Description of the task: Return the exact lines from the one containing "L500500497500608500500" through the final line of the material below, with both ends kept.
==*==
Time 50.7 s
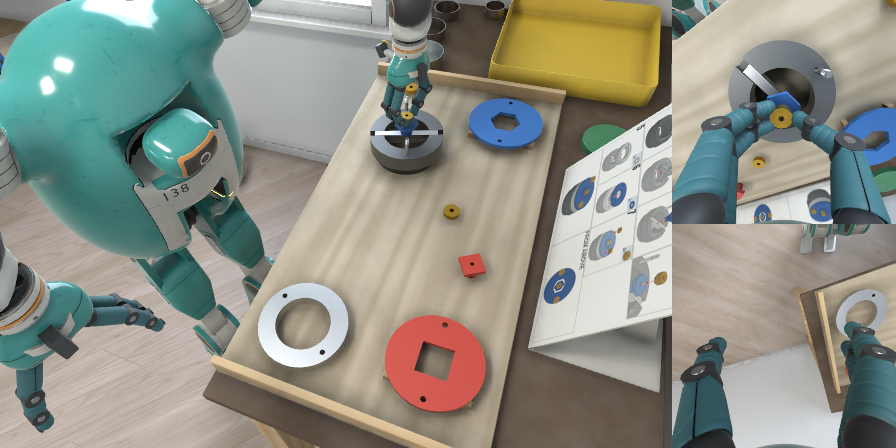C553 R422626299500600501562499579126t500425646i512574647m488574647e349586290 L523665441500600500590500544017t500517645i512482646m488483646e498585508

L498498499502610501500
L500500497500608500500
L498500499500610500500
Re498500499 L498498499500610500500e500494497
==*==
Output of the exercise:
L500500497500608500500
L498500499500610500500
Re498500499 L498498499500610500500e500494497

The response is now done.